I’m not going to air it all. I’m not asking for prayers. Or sympathy. Or a lecture. Just sharing. Lately there have been some individuals in my life who have been hurting me in little and big ways. It is tiring. Painful. Annoying. It makes me angry. I cry. Sometimes a lot.
Today was one of those days where more than one person said/did things that just weren’t necessary. That were just mean. Meanness I didn’t do anything to deserve. I cried for an hour. While I cried I stomped back and forth across the lawn fertilizing the beds.
I dumped the water rather that pouring with admiration for the beauty of a flower.
I moved quickly, forcefully, crying the whole time. (I was home alone).
The vibrant pink of a carnation caught my eye.
Behind me a bed was bursting with petunias.
A lone dahlia bloomed in a near empty bed. My stomps became softer.
Underneath this God-awful mess of weeds….
I found a unique dahlia waiting to be discovered and I paused to brush dirt off a petal.
Soon I began to hear the music I had blaring (as loud as it would go so no bicyclist dare pause and say hello) and to see the beauty I was flinging fertilizer at.
And something about the little monkey faces made that dark cloud hovering over me disappear.
I took a deep breath and soaked in the beauty I had created (with a lot of help from my dear husband).
I realized the tears, the anger, the confusion…. were a waste of energy.
While I cannot control the actions of others, I can chose how I allow them to affect me.

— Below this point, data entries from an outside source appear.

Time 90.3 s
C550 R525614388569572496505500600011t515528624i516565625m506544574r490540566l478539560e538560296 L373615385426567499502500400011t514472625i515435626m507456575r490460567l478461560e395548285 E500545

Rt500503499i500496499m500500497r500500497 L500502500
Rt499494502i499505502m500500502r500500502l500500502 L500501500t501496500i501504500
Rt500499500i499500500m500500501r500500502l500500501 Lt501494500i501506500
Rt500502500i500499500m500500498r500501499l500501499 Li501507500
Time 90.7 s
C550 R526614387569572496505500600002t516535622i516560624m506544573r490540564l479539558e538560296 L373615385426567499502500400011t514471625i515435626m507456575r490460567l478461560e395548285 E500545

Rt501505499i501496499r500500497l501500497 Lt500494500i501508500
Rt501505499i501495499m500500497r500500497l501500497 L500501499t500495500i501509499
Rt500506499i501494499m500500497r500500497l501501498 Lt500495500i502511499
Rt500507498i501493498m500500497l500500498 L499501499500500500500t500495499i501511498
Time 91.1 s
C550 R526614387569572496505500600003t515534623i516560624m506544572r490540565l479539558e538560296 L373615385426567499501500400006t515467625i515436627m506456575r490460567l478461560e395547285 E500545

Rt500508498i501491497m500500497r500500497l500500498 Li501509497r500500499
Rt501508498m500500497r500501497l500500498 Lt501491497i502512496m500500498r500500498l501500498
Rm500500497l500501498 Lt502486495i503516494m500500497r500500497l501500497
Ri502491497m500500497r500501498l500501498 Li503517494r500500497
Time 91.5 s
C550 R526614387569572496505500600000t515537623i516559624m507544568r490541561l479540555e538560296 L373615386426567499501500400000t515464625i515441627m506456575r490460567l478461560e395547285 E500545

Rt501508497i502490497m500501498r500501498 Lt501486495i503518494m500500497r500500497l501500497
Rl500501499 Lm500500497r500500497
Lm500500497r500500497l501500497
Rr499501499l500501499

There’s been a lot of years of the bad stuff. I cannot lie and say it’s okay. I’m worn out. Tired of it. I don’t want to be the one to absorb everyone else’s problems anymore. At some point eyes need to open and people need to grow up whether they are in their 20’s or 60’s… they have to take their pain back and deal with it. I’ve carried it long enough. I’ve sucked it up long enough. Frankly, I’m running out of I-Give-A-Shit.
Now it’s my turn to be happy. I’m glad I have this space to stop the tears and bring peace back into my heart.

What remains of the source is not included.